黄宗沂先生创作的评话《玉娘烧忌》,这个剧本也是我非常喜欢的一个评话剧本。剧本主要交待了三个人物,一个是爱做迷信的妻子吴玉娘。爱做迷信到什么程度,我们细读剧本就会发现,别人纪念过世的亲人,摆点水果,点燃香烛,烧一些纸钱,寄托一下哀思便可,玉娘不是这样,她不光是烧一些通常大家所用的纸钱,还要到饭店买一些佳肴美味,烧一些仿制的美元英镑、澳元坡币等,非但如此,祷告时还拉着未成年的儿子小东,玉娘的这些行为无疑潜移默化影响了儿子。果然,当玉娘被娇妹约去打麻将间隙,五岁的儿子小东,已将娇妹刚从银行取出的三万元,学着妈妈的虔诚模样为过世的爷爷烧掉。这个故事发人深思,那么,作为一个评话演员,怎样演绎这个故事,才能达到寓教于乐的目的?这是我着重要考虑的。我觉得首先是这个剧本的生活气息要掌握,比如迷信和爱打麻将的玉娘语气该怎么掌握,我将其定位为:为过世的公爹烧忌她是无比的虔诚,但虔诚的出发点不是夫贤妻孝,教育儿子好好读书,而是希望故去的人保佑活着的人发大财。

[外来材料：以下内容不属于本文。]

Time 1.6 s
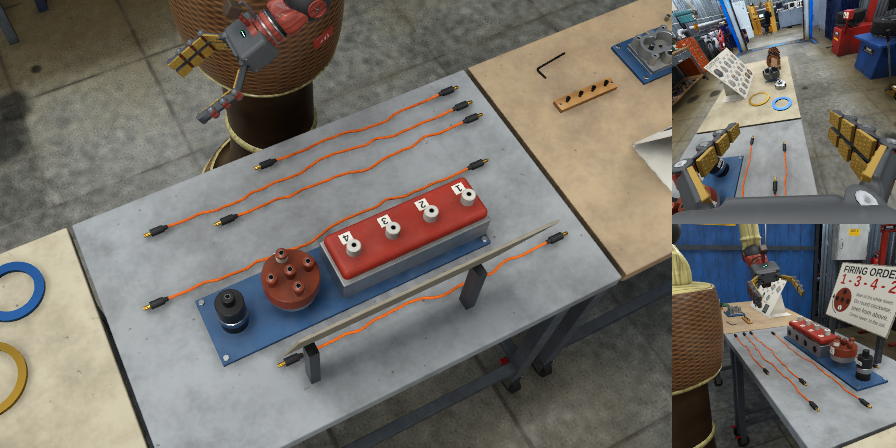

比如:当玉娘听到娇妹三番两次约她打麻将的电话铃声,我是这样处理,巧用手中折扇,充当固定电话听筒,通过玉娘的三次接电话,表现玉娘的三个心理层次:一、第一次玉娘接娇妹电话,开始并不想去,因为她知道娇妹一伙打麻将打的太小,不过瘾。第二次接电话,玉娘说要给公公烧忌,没答应。第三次玉娘答应了,答应的原因很简单,娇妹等人许诺打麻将来大的。这让本已心中痒痒的玉娘,再也控制不住自己,爽快地答应了娇妹马上到场。我抓住玉娘这个人物的几个特点来表现,首先是说话的声音处理,刚开始漫不经心,提不起精神,一听说来大的差点跳起来,声音也响亮起来,说话的节奏也快起来。并用旁观者的语气和角度,用精炼的语言向观众外化,玉娘怎么匆匆边走边吃地赶赴麻将场,怎么慌乱地交代五岁儿子在家自己照顾自己吃饭等等。我在掌握人物的特征基础上,不放过人物的每一个细节,对人物的每一句话,都做精心处理,从而使一个大大咧咧的玉娘,有着麻将瘾的玉娘,为了打麻将对儿子没有尽到监护责任的玉娘,呼之欲出,鲜活的呈现在观众的眼前。将这个有着性格弱点的玉娘,怎样表面平静但经不住诱惑,丢下五岁儿子独自在家,自己去打麻将的心理过程刻画的淋漓尽致。endprint
如果说,玉娘纪念公爹的迷信行为,潜移默化影响了儿子,使善于模仿的儿童做出了烧钱行为的话,那么玉娘的打麻将则为儿子的烧钱提供了契机和时间。理解了剧本的故事和人物,我就在讲述过程中,力求把握好每一个人物的独特语气,把握好每一个讲述的细节,如娇妹约玉娘打麻将的电话铃声,我就逼真地模拟电话铃声,将手中折扇自然地充当电话听筒,通过玉娘和娇妹通电话,表现玉娘从不想去打麻将,到听说打大的就去的微妙心理。再如,玉娘输钱回家拿钱,碰到儿子小东在破鼎里烧东西,以及玉娘找不到钱后问小东,这些好象没有关联的细节,其实已经有意无意地向观众暗示,玉娘从银行取出的三万元钱,很可能已被儿子烧掉。我在讲述这一段戏时,尽量按照生活的逻辑来讲,保持浓郁的生活气息。如当玉娘找不到自己的三万元钱时很着急,问儿子,儿子则不着急,因为儿子并没有领会到妈妈找不到钱的着急心情,反而觉得自己烧钱保佑妈妈打麻将赢钱是个很有功劳的事,所以当妈妈问他话时,他是满脸认真的面部表情回答问题。我在演出中,认真把握这个五岁儿童的心理和说话口气以及面部表情,母亲急儿子反而不急,用这种母子情感上的反差,来衬托玉娘的急迫心情。这样的理解和表达,产生了强烈的剧场效果,获得了专家和观众好评。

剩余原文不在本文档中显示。